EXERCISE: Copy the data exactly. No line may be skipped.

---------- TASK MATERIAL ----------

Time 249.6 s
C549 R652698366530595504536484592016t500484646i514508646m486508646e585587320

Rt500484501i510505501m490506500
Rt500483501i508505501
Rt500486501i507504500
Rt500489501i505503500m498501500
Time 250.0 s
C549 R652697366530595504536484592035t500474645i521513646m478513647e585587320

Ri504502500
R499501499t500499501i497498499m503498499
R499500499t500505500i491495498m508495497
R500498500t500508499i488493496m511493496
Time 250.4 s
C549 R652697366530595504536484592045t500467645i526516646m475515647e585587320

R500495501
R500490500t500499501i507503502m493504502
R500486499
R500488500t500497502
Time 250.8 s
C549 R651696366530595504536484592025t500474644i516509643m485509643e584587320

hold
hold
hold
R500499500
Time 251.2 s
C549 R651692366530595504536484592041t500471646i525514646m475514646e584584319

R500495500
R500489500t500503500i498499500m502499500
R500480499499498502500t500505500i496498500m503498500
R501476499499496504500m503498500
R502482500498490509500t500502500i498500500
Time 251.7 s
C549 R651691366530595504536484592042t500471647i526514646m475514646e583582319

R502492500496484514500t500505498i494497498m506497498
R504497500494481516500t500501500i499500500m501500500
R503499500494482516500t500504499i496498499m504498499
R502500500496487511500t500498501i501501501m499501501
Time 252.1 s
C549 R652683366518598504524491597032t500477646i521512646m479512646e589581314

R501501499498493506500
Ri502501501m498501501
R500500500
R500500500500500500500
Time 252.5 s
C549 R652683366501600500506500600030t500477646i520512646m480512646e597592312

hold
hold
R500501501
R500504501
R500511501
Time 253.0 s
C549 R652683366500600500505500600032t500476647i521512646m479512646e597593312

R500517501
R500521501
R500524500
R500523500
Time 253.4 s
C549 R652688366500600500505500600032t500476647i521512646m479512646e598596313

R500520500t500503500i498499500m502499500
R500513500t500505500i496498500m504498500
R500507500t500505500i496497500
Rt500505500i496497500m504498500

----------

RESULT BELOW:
Time 249.6 s
C549 R652698366530595504536484592016t500484646i514508646m486508646e585587320

Rt500484501i510505501m490506500
Rt500483501i508505501
Rt500486501i507504500
Rt500489501i505503500m498501500
Time 250.0 s
C549 R652697366530595504536484592035t500474645i521513646m478513647e585587320

Ri504502500
R499501499t500499501i497498499m503498499
R499500499t500505500i491495498m508495497
R500498500t500508499i488493496m511493496
Time 250.4 s
C549 R652697366530595504536484592045t500467645i526516646m475515647e585587320

R500495501
R500490500t500499501i507503502m493504502
R500486499
R500488500t500497502
Time 250.8 s
C549 R651696366530595504536484592025t500474644i516509643m485509643e584587320

hold
hold
hold
R500499500
Time 251.2 s
C549 R651692366530595504536484592041t500471646i525514646m475514646e584584319

R500495500
R500489500t500503500i498499500m502499500
R500480499499498502500t500505500i496498500m503498500
R501476499499496504500m503498500
R502482500498490509500t500502500i498500500
Time 251.7 s
C549 R651691366530595504536484592042t500471647i526514646m475514646e583582319

R502492500496484514500t500505498i494497498m506497498
R504497500494481516500t500501500i499500500m501500500
R503499500494482516500t500504499i496498499m504498499
R502500500496487511500t500498501i501501501m499501501
Time 252.1 s
C549 R652683366518598504524491597032t500477646i521512646m479512646e589581314

R501501499498493506500
Ri502501501m498501501
R500500500
R500500500500500500500
Time 252.5 s
C549 R652683366501600500506500600030t500477646i520512646m480512646e597592312

hold
hold
R500501501
R500504501
R500511501
Time 253.0 s
C549 R652683366500600500505500600032t500476647i521512646m479512646e597593312

R500517501
R500521501
R500524500
R500523500
Time 253.4 s
C549 R652688366500600500505500600032t500476647i521512646m479512646e598596313

R500520500t500503500i498499500m502499500
R500513500t500505500i496498500m504498500
R500507500t500505500i496497500
Rt500505500i496497500m504498500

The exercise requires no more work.